Directory filter rules are defined with a closing / separator.

E.g. /directory/subdirectory/ is an rclone directory filter rule.

Rclone commands can use directory filter rules to determine whether they recurse into subdirectories. This potentially optimises access to a remote by avoiding listing unnecessary directories. Whether optimisation is desirable depends on the specific filter rules and source remote content.

Optimisation occurs if either:

  • A source remote does not support the rclone ListR primitive. local, sftp, Microsoft OneDrive and WebDav do not support ListR. Google Drive and most bucket type storage do. Full list

  • On other remotes, if the rclone command is not naturally recursive, provided it is not run with the --fast-list flag. ls, lsf -R and size are recursive but sync, copy and move are not.

  • Whenever the --disable ListR flag is applied to an rclone command.

Rclone commands imply directory filter rules from path/file filter rules. To view the directory filter rules rclone has implied for a command specify the --dump filters flag.

E.g. for an include rule

/a/*.jpg

Rclone implies the directory include rule

/a/

Directory filter rules specified in an rclone command can limit the scope of an rclone command but path/file filters still have to be specified.

E.g. rclone ls remote: --include /directory/ will not match any files. Because it is an --include option the --exclude ** rule is implied, and the \directory\ pattern serves only to optimise access to the remote by ignoring everything outside of that directory.

E.g. rclone ls remote: --filter-from filter-list.txt with a file filter-list.txt:

- /dir1/
- /dir2/
+ *.pdf
- **

All files in directories dir1 or dir2 or their subdirectories are completely excluded from the listing. Only files of suffix 'pdf in the root of remote: or its subdirectories are listed. The - ** rule prevents listing of any path/files not previously matched by the rules above.

Option exclude-if-present creates a directory exclude rule based on the presence of a file in a directory and takes precedence over other rclone directory filter rules.

--exclude - Exclude files matching pattern

Excludes path/file names from an rclone command based on a single exclude rule.

This flag can be repeated. See above for the order filter flags are processed in.

--exclude should not be used with --include, --include-from, --filter or --filter-from flags.

--exclude has no effect when combined with --files-from or --files-from-raw flags.

E.g. rclone ls remote: --exclude *.bak excludes all .bak files from listing.

E.g. rclone size remote: "--exclude /dir/**" returns the total size of all files on remote: excluding those in root directory dir and sub directories.

E.g. on Microsoft Windows rclone ls remote: --exclude "*\[{JP,KR,HK}\]*" lists the files in remote: with [JP] or [KR] or [HK] in their name.
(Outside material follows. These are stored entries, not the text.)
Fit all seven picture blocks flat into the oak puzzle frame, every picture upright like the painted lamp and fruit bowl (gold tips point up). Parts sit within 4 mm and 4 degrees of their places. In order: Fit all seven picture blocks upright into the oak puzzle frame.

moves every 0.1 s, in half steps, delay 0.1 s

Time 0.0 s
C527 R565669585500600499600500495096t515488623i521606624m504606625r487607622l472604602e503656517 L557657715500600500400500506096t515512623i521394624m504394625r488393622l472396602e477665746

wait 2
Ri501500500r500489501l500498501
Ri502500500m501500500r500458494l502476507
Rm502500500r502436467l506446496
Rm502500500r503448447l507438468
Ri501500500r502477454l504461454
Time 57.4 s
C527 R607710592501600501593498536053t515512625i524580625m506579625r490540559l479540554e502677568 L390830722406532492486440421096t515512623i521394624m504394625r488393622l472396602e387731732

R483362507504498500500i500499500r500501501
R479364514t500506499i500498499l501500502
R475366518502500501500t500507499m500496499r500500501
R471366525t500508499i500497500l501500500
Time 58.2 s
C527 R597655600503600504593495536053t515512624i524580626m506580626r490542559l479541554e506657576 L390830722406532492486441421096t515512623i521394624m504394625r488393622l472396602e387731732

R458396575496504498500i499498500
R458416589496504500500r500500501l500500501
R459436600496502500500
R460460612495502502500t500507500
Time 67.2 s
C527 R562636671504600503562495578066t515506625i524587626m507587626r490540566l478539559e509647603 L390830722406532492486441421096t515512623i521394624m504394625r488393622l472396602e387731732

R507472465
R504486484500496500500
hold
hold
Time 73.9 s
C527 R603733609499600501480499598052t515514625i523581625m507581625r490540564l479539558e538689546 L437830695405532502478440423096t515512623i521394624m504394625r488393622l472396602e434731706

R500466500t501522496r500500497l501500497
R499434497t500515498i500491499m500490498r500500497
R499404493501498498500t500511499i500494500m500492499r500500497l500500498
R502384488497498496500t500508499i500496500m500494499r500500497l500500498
The single quotes prevent the shell from interpreting the \ characters. The \ characters escape the [ and ] so ran clone filter treats them literally rather than as a character-range. The { and } define an rclone pattern list. For other operating systems single quotes are required ie rclone ls remote: --exclude '*\[{JP,KR,HK}\]*'

--exclude-from - Read exclude patterns from file

Excludes path/file names from an rclone command based on rules in a named file. The file contains a list of remarks and pattern rules.

For an example exclude-file.txt:

# a sample exclude rule file
*.bak
file2.jpg

rclone ls remote: --exclude-from exclude-file.txt lists the files on remote: except those named file2.jpg or with a suffix .bak. That is equivalent to rclone ls remote: --exclude file2.jpg --exclude "*.bak".

This flag can be repeated. See above for the order filter flags are processed in.

The --exclude-from flag is useful where multiple exclude filter rules are applied to an rclone command.

--exclude-from should not be used with --include, --include-from, --filter or --filter-from flags.

--exclude-from has no effect when combined with --files-from or --files-from-raw flags.

--exclude-from followed by - reads filter rules from standard input.

--include - Include files matching pattern

Adds a single include rule based on path/file names to an rclone command.

This flag can be repeated. See above for the order filter flags are processed in.

--include has no effect when combined with --files-from or --files-from-raw flags.

--include implies --exclude ** at the end of an rclone internal filter list. Therefore if you mix --include and --include-from flags with --exclude, --exclude-from, --filter or --filter-from, you must use include rules for all the files you want in the include statement. For more flexibility use the --filter-from flag.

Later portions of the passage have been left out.